15 минут (Мальцева) - страница 94

— Разница в возрасте? Это тебя заботит?

— Конечно! Её никуда не денешь, никак не избавишься.

— Возраст не имеет значения, Викки. У тебя есть то, что влечёт сильнее молодости — женственность. В тебе, и только в тебе, её так много, как ни в ком другом. Она во всём: в образе твоих мыслей, в облике, даже в твоей манере двигаться. В тебе уникальная пластика: так легко и воздушно живут в пространстве только балерины. У тебя редчайшая, подаренная природой, а не выработанная искусственно грация. Ты муза, Викки, ты создана вдохновлять, но, я вижу, даже не догадываешься об этом.

Его слова неожиданны. Я не получала слишком большого количества комплиментов в своей жизни, но, тем не менее, они были, и чаще всего, конечно, от супруга. Но ничего подобного тому, что сейчас говорит мне Ансель, я не слышала.

— Знаешь, что главное в женщине?

— Что?

— Покорность. Ты ни разу мне не отказала.

— Уверен? — усмехаюсь, вспоминая малиновое пятно на его щеке, «покорно» оставленное ему на крыше залитого красным солнцем здания.

Он слышит мои мысли:

— В тот день ты перестала для меня существовать.

— Что изменилось?

— Мы встретились вновь. И на этот раз, ты пришла сама.

— И этого оказалось достаточно?

— Нет, на этот раз всё было иначе.

— Как?

— Твой взгляд давал обещания.

Это что-то новое и не то, к чему я привыкла за годы брака, думаю, но интересное.

— И знаешь, всего этого вполне достаточно, чтобы вызвать интерес и запустить программу эмоций, но пленяет нечто совершенно другое.

— Что?

Ансель закрывает глаза, сводит свои тёмные брови и, как будто собравшись с духом, отвечает:

— Это твой внутренний надлом, я ощущаю его почти физически.

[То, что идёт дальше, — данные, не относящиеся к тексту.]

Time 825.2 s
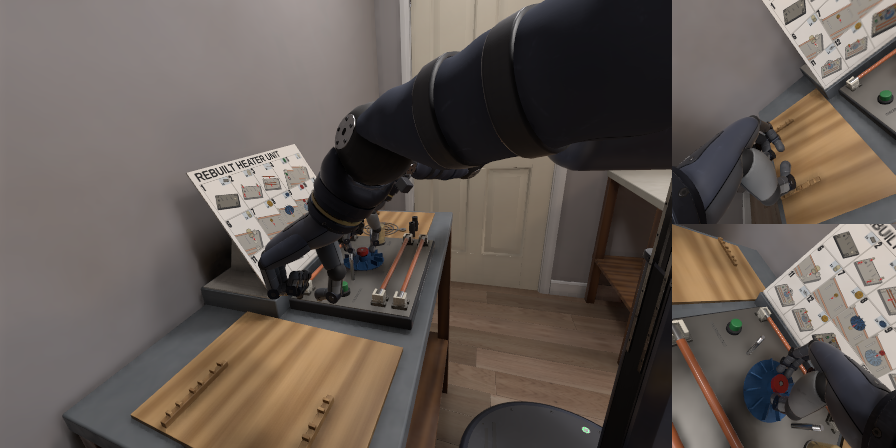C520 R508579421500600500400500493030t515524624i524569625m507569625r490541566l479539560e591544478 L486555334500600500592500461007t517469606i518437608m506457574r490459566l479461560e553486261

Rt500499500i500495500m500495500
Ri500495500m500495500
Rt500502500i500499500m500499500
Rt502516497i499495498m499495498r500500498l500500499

Если бы я решился изобразить твою душу, то нарисовал бы тело человека, выжившего в автокатастрофе. Он был бы окровавлен и изранен, безвозвратно изуродован, поломан, но жив.

Я осознаю не сразу, что не дышу. Что в моём теле недостаток кислорода уже приблизился к критической точке. Мои лёгкие молят хотя бы об одном вдохе, но мозг не дает нужной команды.

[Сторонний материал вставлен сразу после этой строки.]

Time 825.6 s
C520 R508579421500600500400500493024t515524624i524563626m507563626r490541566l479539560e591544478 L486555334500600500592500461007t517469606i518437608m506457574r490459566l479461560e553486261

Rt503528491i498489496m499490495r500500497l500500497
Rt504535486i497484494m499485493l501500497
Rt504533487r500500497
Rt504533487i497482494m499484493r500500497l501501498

И он задаёт тот самый вопрос:

— Расскажи, что случилось?

И мне не нужно искать в себе силы, и желание об этом говорить, всё само рвётся наружу:

— У меня умер ребёнок. Утонул.

— Это был несчастный случай, — тут же отвечает. — Ошибку может совершить любой. Никто не застрахован. И никогда нельзя быть уверенным в том, что не ошибёшься.

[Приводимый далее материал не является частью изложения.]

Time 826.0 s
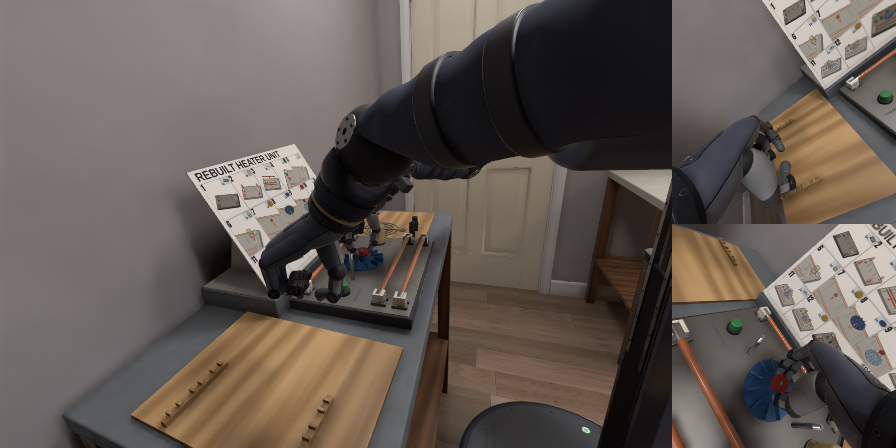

— Это случилось по моей вине, Ансель. Я должна была за ней следить, но не стала, и она погибла.‍‌‌‌‌‌‌‌‌‌‌‌‌‌‌‌‌‌‌‌‌‌‌‌‌‍

— Чувство вины способно раздавить, — не сдаёт своих позиций Ансель. — А нужно суметь найти силы жить дальше. Твоя жизнь важна сегодня, важна сейчас. Просто позволь себе жить. Просто позволь себе жить.